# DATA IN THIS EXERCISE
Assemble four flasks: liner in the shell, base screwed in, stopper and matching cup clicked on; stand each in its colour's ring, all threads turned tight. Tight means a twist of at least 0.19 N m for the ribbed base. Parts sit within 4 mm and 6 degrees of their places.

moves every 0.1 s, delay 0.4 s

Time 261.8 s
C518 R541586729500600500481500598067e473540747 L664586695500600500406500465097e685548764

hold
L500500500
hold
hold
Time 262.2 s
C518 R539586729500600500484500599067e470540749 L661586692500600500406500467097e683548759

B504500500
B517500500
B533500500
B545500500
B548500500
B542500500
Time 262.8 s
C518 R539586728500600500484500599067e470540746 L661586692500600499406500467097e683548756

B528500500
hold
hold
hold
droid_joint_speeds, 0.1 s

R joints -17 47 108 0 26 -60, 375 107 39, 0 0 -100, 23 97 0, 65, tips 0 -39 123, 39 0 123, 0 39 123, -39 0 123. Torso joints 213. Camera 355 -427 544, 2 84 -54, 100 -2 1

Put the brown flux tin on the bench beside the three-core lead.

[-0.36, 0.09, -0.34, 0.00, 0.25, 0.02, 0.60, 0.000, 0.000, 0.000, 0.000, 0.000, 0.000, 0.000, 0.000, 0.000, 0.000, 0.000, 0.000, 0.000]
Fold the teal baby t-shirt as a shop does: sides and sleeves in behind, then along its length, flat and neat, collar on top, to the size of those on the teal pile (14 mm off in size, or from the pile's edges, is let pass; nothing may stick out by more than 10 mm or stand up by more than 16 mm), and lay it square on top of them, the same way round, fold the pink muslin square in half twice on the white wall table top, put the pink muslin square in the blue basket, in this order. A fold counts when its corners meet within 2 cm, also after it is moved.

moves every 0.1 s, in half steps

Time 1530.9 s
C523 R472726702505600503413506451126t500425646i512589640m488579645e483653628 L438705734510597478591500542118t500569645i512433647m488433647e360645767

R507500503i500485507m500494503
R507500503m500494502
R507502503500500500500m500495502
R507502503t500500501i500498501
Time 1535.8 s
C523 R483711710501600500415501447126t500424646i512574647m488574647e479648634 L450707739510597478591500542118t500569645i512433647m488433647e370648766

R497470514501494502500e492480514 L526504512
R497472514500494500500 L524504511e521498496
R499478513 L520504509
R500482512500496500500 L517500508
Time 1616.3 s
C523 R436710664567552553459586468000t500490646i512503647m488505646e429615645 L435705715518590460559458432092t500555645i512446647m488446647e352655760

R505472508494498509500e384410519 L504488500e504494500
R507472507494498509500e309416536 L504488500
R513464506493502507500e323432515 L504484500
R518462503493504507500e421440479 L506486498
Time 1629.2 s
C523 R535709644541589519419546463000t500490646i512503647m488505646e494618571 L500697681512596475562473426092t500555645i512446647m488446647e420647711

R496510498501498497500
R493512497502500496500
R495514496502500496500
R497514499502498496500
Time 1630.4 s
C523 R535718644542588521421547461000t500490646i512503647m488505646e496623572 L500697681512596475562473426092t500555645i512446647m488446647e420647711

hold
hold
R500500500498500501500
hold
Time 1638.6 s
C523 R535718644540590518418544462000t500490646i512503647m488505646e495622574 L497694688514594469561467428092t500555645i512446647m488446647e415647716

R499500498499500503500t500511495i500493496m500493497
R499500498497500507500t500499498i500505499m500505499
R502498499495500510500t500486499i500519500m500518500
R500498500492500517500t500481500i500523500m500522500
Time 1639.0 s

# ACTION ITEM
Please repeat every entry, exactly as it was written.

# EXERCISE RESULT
Assemble four flasks: liner in the shell, base screwed in, stopper and matching cup clicked on; stand each in its colour's ring, all threads turned tight. Tight means a twist of at least 0.19 N m for the ribbed base. Parts sit within 4 mm and 6 degrees of their places.

moves every 0.1 s, delay 0.4 s

Time 261.8 s
C518 R541586729500600500481500598067e473540747 L664586695500600500406500465097e685548764

hold
L500500500
hold
hold
Time 262.2 s
C518 R539586729500600500484500599067e470540749 L661586692500600500406500467097e683548759

B504500500
B517500500
B533500500
B545500500
B548500500
B542500500
Time 262.8 s
C518 R539586728500600500484500599067e470540746 L661586692500600499406500467097e683548756

B528500500
hold
hold
hold
droid_joint_speeds, 0.1 s

R joints -17 47 108 0 26 -60, 375 107 39, 0 0 -100, 23 97 0, 65, tips 0 -39 123, 39 0 123, 0 39 123, -39 0 123. Torso joints 213. Camera 355 -427 544, 2 84 -54, 100 -2 1

Put the brown flux tin on the bench beside the three-core lead.

[-0.36, 0.09, -0.34, 0.00, 0.25, 0.02, 0.60, 0.000, 0.000, 0.000, 0.000, 0.000, 0.000, 0.000, 0.000, 0.000, 0.000, 0.000, 0.000, 0.000]
Fold the teal baby t-shirt as a shop does: sides and sleeves in behind, then along its length, flat and neat, collar on top, to the size of those on the teal pile (14 mm off in size, or from the pile's edges, is let pass; nothing may stick out by more than 10 mm or stand up by more than 16 mm), and lay it square on top of them, the same way round, fold the pink muslin square in half twice on the white wall table top, put the pink muslin square in the blue basket, in this order. A fold counts when its corners meet within 2 cm, also after it is moved.

moves every 0.1 s, in half steps

Time 1530.9 s
C523 R472726702505600503413506451126t500425646i512589640m488579645e483653628 L438705734510597478591500542118t500569645i512433647m488433647e360645767

R507500503i500485507m500494503
R507500503m500494502
R507502503500500500500m500495502
R507502503t500500501i500498501
Time 1535.8 s
C523 R483711710501600500415501447126t500424646i512574647m488574647e479648634 L450707739510597478591500542118t500569645i512433647m488433647e370648766

R497470514501494502500e492480514 L526504512
R497472514500494500500 L524504511e521498496
R499478513 L520504509
R500482512500496500500 L517500508
Time 1616.3 s
C523 R436710664567552553459586468000t500490646i512503647m488505646e429615645 L435705715518590460559458432092t500555645i512446647m488446647e352655760

R505472508494498509500e384410519 L504488500e504494500
R507472507494498509500e309416536 L504488500
R513464506493502507500e323432515 L504484500
R518462503493504507500e421440479 L506486498
Time 1629.2 s
C523 R535709644541589519419546463000t500490646i512503647m488505646e494618571 L500697681512596475562473426092t500555645i512446647m488446647e420647711

R496510498501498497500
R493512497502500496500
R495514496502500496500
R497514499502498496500
Time 1630.4 s
C523 R535718644542588521421547461000t500490646i512503647m488505646e496623572 L500697681512596475562473426092t500555645i512446647m488446647e420647711

hold
hold
R500500500498500501500
hold
Time 1638.6 s
C523 R535718644540590518418544462000t500490646i512503647m488505646e495622574 L497694688514594469561467428092t500555645i512446647m488446647e415647716

R499500498499500503500t500511495i500493496m500493497
R499500498497500507500t500499498i500505499m500505499
R502498499495500510500t500486499i500519500m500518500
R500498500492500517500t500481500i500523500m500522500
Time 1639.0 s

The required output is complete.